Même son de cloche du côté de Boris Vallaud, le président du groupe socialiste au Palais-Bourbon, qui assure qu’« il ne s’agissait évidemment, en aucune manière, de rendre un hommage à ce qu’était Quentin Deranque », dont les propos exhumés par Mediapart « sont absolument accablants et à vomir ». Le député rappelle avoir insisté, lors de la conférence des président·es, pour que cette minute de silence soit consacrée « à toutes les victimes de violences politiques » et non pas seulement au militant néofasciste.

Du côté de La France insoumise (LFI), personne ne se bouscule pour répondre à Mediapart sur le sujet. Contacté·es, ni la présidente du groupe insoumis à l’Assemblée, Mathilde Panot, ni les députés Paul Vannier et Manuel Bompard, coordinateur national du mouvement mélenchoniste, n’ont retourné nos sollicitations.

Seul le député LFI Éric Coquerel reconnaît que les choses auraient été différentes si les messages postés par Quentin Deranque avaient été connus plus tôt.

  • « Si on avait eu connaissance de ça à ce moment-là, c’est clair que notre position n’aurait pas été d’y participer, dit-il. Est-ce que maintenant qu’on a toutes ces infos on le referait ? Ma réponse est non. On savait qu’il était dans un groupe d’extrême droite, mais on ne savait pas que c’était aussi prononcé et aussi ancré. Nous, on ne s’est pas précipités pour en faire un martyr. »

Déni et silence à l’extrême droite

Le président de la commission des finances de l’Assemblée dénonce « ceux qui ont participé à ce récit » à la gloire de Quentin Deranque.
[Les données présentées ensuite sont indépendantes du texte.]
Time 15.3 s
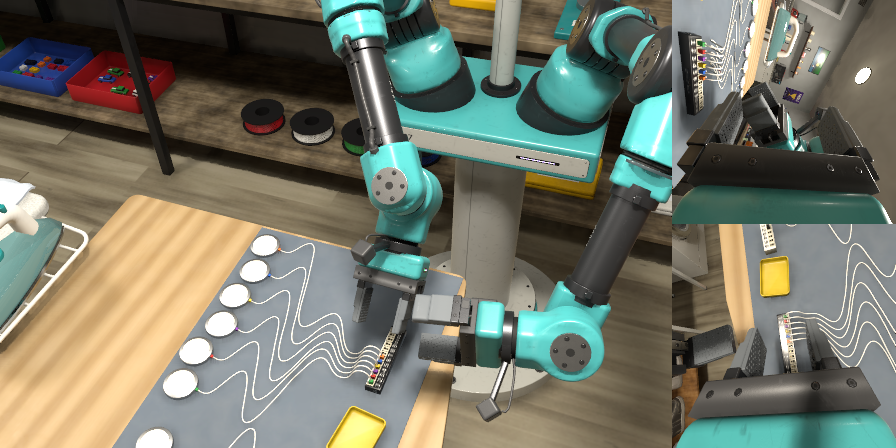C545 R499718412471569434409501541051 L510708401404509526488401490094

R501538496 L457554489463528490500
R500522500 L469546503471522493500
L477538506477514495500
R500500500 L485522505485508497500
Il vise en particulier le député Rassemblement national (RN) Sébastien Chenu, qui, selon des propos rapportés par Mediacités, a affirmé lors d’un meeting :
« Il était des nôtres, parce qu’il était de notre tribu, celle des patriotes. »
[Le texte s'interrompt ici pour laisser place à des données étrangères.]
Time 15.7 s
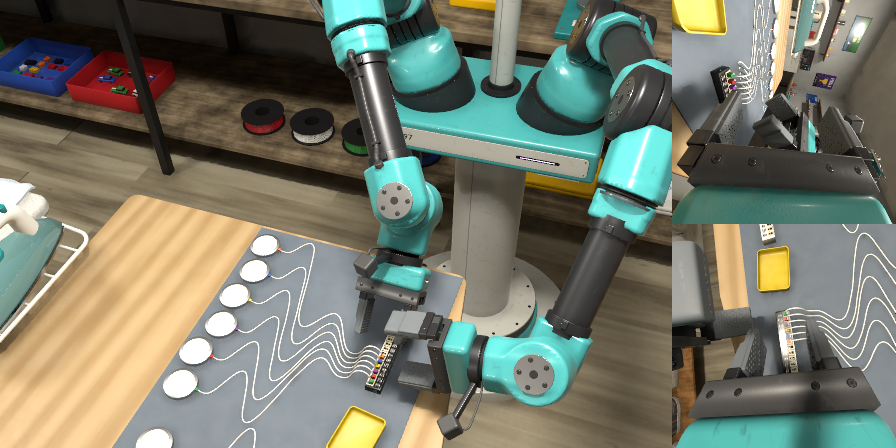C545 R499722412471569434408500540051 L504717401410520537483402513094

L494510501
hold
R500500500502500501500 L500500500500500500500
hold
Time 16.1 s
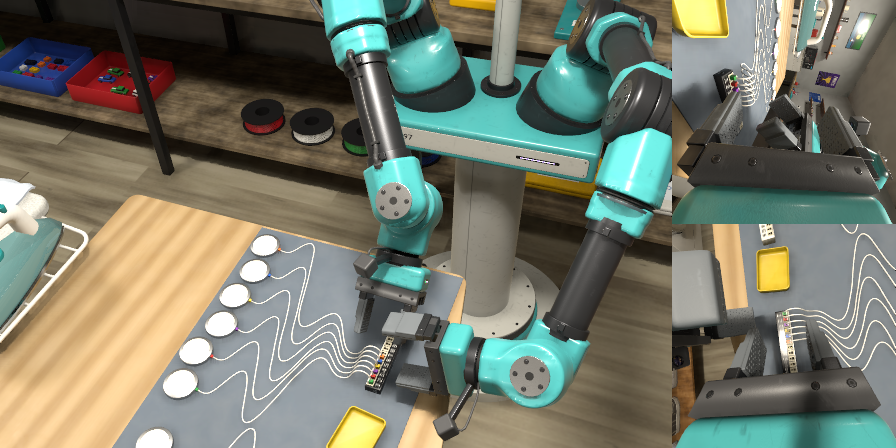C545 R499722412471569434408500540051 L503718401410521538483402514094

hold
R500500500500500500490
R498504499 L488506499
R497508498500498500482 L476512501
Sollicité par Mediapart, l’élu d’extrême droite assure qu’« évidemment, si ces propos [tenus sur les réseaux par Quentin Deranque – ndlr] étaient avérés, écrits ou tenus, cela m’inviterait à totalement reconsidérer mes propos ».

Mais au sein du parti de Jordan Bardella, d’autres ont préféré balayer le sujet.
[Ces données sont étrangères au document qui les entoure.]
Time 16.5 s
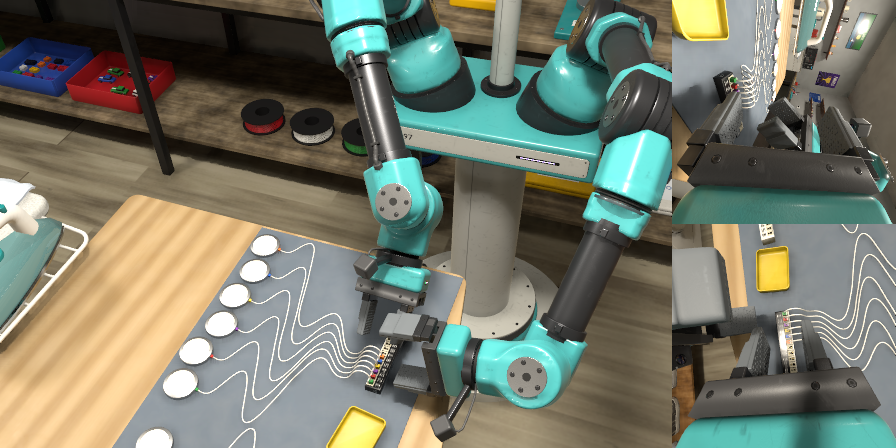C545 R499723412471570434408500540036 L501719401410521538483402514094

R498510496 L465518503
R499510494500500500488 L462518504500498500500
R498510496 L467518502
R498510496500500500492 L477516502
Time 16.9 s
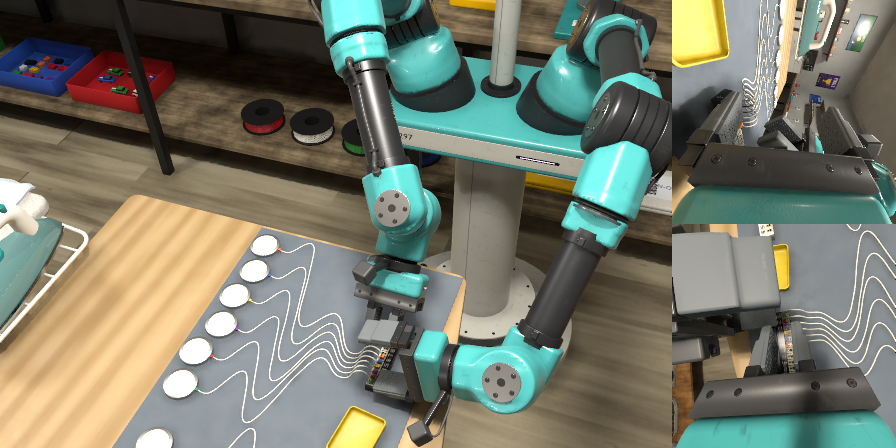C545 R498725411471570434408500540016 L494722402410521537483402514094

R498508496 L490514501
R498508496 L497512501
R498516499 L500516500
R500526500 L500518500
  • « Réponse aux gauchistes : non, sa mort n’est pas justifiée. Du reste, pas de preuves matérielles dans l’article. Et la Jeune Garde est une milice violente, intégrée à LFI, qui fait des ratonnades, jusqu’au meurtre », a notamment écrit sur X le député RN Matthias Renault dans la foulée de notre article.

L’eurodéputé RN Pierre-Romain Thionnet est quant à lui allé jusqu’à regretter auprès de Libération de ne pas avoir « davantage pointé […] la responsabilité de journalistes comme ceux de Mediapart ou leurs confrères aux méthodes antifascistes dans la mort de Quentin ».

Également sollicité·es, ni Jordan Bardella, ni Marine Le Pen, ni leur allié Éric Ciotti n’ont répondu à nos questions. Pas plus que Laurent Wauquiez, qui avait lui aussi érigé Quentin Deranque en martyr, en le présentant comme « un fils qui est mort parce qu’il défendait ses idées, victime de la haine et de la barbarie ».

Le chef de file des député·es Droite républicaine (DR) est aussi à l’origine de l’affichage du portrait du militant d’extrême droite sur le bâtiment du conseil régional Auvergne-Rhône-Alpes.